Aischylos klikt vermanend met zijn tong, als we de NNT-bewerking van zijn Oresteia moeten geloven. ‘Wraak,’ zo schudt Aischylos zijn hoofd, ‘dat brengt alleen maar ellende en verdriet.’ In de Griekse tragedie uit 458 voor Christus vermoordt Klythaimnestra haar man Agamemnon, omdat hij hun dochter offerde aan de goden. Zoon Orestes vermoordt vervolgens zijn moeder om de moord op zijn vader te wreken. De zucht naar vergelding stuwt het verhaal voort, generatie op generatie, van de ene bloedige afslachting naar de volgende.
Op de posters van voorstelling pronken felgekleurde bivakmutsen, het handelsmerk van de Russische Pussy Riot-activistes. Gerardjan Rijnders probeert de tragedietrilogie (zijn eerste NNT-regie) in verband te brengen met vrijheidsstrijders van nu, de onderdrukten die opspringen om de maatschappij te veranderen. ‘Probeert,’ want de band die Rijnders smeedt tussen de actualiteit en het Griekse stuk is flinterdun. Zo schuift hij het koor naar voren als rebelse kracht. Als Orestes vrijuit gaat na de moord op zijn moeder, klinkt hun ‘nee’ het hardst op het toneel – is zelfs verwoord in lichtgevende letters. Het koor vindt het oordeel van de almachtige Athena, die Orestes vrijsprak, onrechtvaardig. ‘Wat is dit voor hopeloze dictatuur,’ klinkt door in hun protest.
Maar waarom is dit ‘nee’ tegendraadser dan dat van Orestes, die ook opspringt en besluit te handelen in plaats van af te wachten? Past Klythaimnestra (‘Klyt’ in NNT-termen) de bivakmuts niet even goed, als zij besluit haar man te vermoorden? De symmetrie met de vrijheidsstrijd, bijvoorbeeld in Rusland, is onvoldoende uitgewerkt. Het blijft bij een flits van een masker of bivakmuts; meer is het niet.
En dan is er ook nog dat eerste half uur.
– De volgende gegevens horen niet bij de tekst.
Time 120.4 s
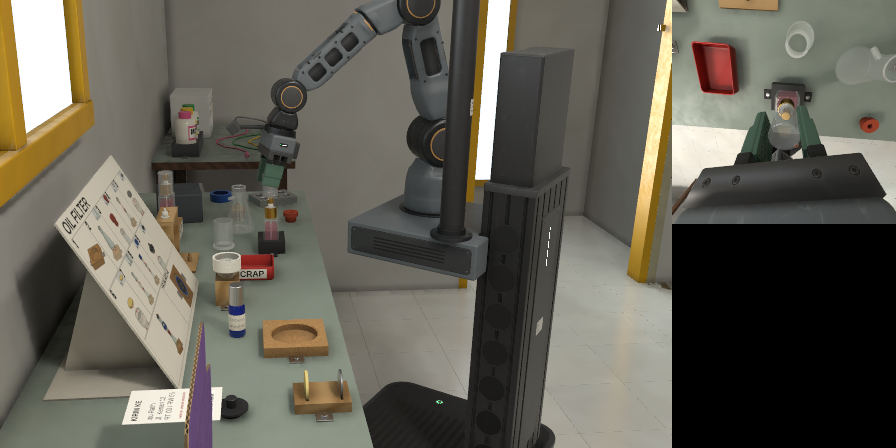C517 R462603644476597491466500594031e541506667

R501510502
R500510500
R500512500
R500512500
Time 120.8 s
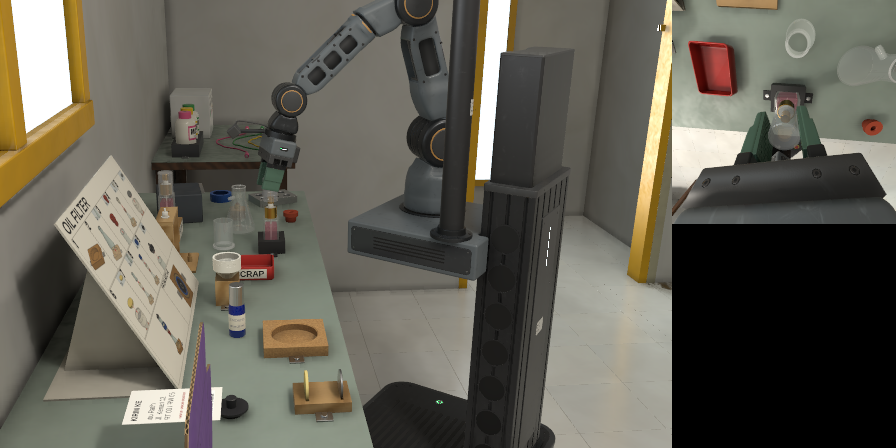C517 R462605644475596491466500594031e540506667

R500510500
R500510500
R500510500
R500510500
Die eindeloze dertig minuten waarin acteurs sissend en schreeuwend over het podium stampen, semi-filosofisch het publiek in staren en zich, grote gebaren makend, op het minipodium voorop het toneel wagen. Los van elkaar zijn het vast allemaal volkomen voorstelbare beelden en geluiden, maar samen vormt het een volslagen maffe brij van signalen. Heus, het idee is leuk: Rijnders geeft het koor een rol die vergelijkbaar is met zijn oorspronkelijke in het Oud-Griekse theater. Een tiental acteurs vormt een uniforme groep, bijna identiek gekleed en gemaskerd, die het schouwspel becommentarieert. In Oresteia zorgt hun kabaal echter enkel voor ruis, waardoor de chaos op het toneel toeneemt en je als toeschouwer bidt voor een deus ex machina, voor de (al dan niet mechanische) hand van Zeus die een ommezwaai afdwingt.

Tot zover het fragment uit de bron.